そして、そのような$\alpha$に対して、以下の条件をみたさなければならない。
$\alpha(I(g) - I ^ {\star}) \leq R(g) - R ^ \star$
上式の条件を使うと以下のように落ち着く。
$$ 0 \leq I(g) - I ^ \star\leq \alpha ^ {-1} (R(g) - R ^ \star) = \alpha ^ {-1} (0) = 0 $$
両側0で挟めるので、やはり$I ^ *, R ^ *$もそれぞれ$I(g), R(g)$の最小値となる。つまり、理論上の01損失、代理損失関数(ただしαのような都合の良い写像がある場合)のどちらに収束する、としても問題はない。
収束対象は何が妥当か #
2関数の距離は以下のように定義できる。これは無限次元ノルムである。
$$ d _{\infty} (a, b) = \sup _{x \in \mathcal{X}} |a(\mathbf{x}) - b(\mathbf{x})| $$
こういうのを使って、$d _{\infty} (\hat{g} _{ML}, g ~ *)$を最小化したいところだが、一般的には$\hat{R(g _{ML})} - R(g ^ *)$を最小化させる。3つの理由がある。(大原則として、学習基準や損失関数はconvexの方が最適化を行う際に局所最適解にならないので望ましい)
- 損失関数がconvexじゃないとき、それを使い作られた(最小化された)識別器もconvexではないようなものは1つは存在するから。
- convexじゃない関数同士で上式の無限次元ノルムの定義通りの計算って難しいから妥協して$\hat{R(g _{ML})} - R(g ^ *)$となる。
- ランプ損失、シグモイド損失がいい例。
- 例え損失関数がconvexであっても、学習基準がconvexじゃない可能性がある。(構造は「損失関数を含む式が学習基準で、学習基準を最小化する関数が識別器」)
- 識別器でconvexであっても、その識別器のパラメタ$\mathbf{a}$でconvexではなくなる可能性がある。
- $\mathbf{a}$に対して、$g$が非線形ならばconvex性は担保されない。
- 最たる例はニューラルネットワークを$g$として使うとき。
- $\mathbf{a}$に対して、$g$が非線形ならばconvex性は担保されない。

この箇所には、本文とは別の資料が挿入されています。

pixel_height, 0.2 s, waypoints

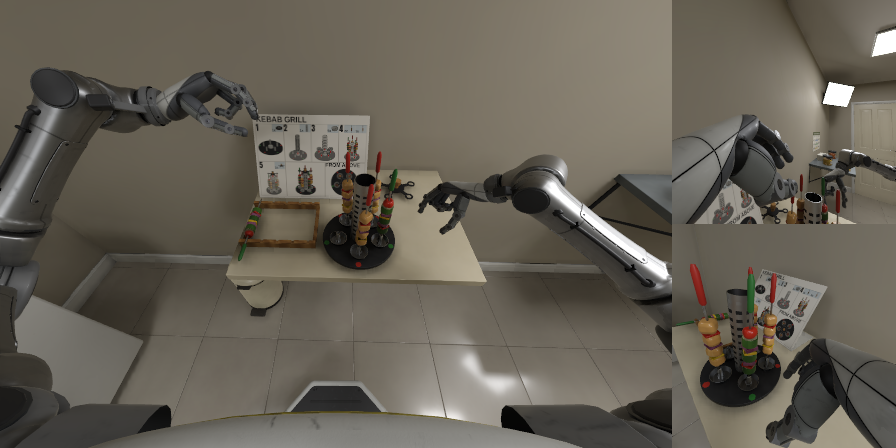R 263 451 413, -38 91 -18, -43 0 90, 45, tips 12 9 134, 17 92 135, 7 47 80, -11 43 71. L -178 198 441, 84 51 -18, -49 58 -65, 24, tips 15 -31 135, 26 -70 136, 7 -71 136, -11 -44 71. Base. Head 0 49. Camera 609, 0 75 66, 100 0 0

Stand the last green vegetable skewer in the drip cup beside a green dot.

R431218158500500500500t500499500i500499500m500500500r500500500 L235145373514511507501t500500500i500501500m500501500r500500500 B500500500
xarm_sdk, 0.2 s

- $g ^ *$(あるモデル下での最適な分類器)や$g _R ^ *$(あるモデル)は真の確率分布から得られたものと違う分布である可能性がある。なんかあったが理解できなかった!
そして、理論的解析には以下の4要素が重要である。
- estimation error 定義は$R(\hat{g} _{ML}) - R(g ^ *)$
- 訓練データの数量と、$g$の所属するモデルの複雑さに依存する。
- 訓練データが多いほど、小さくなる。無限のデータで訓練はできないので、常に存在してしまう。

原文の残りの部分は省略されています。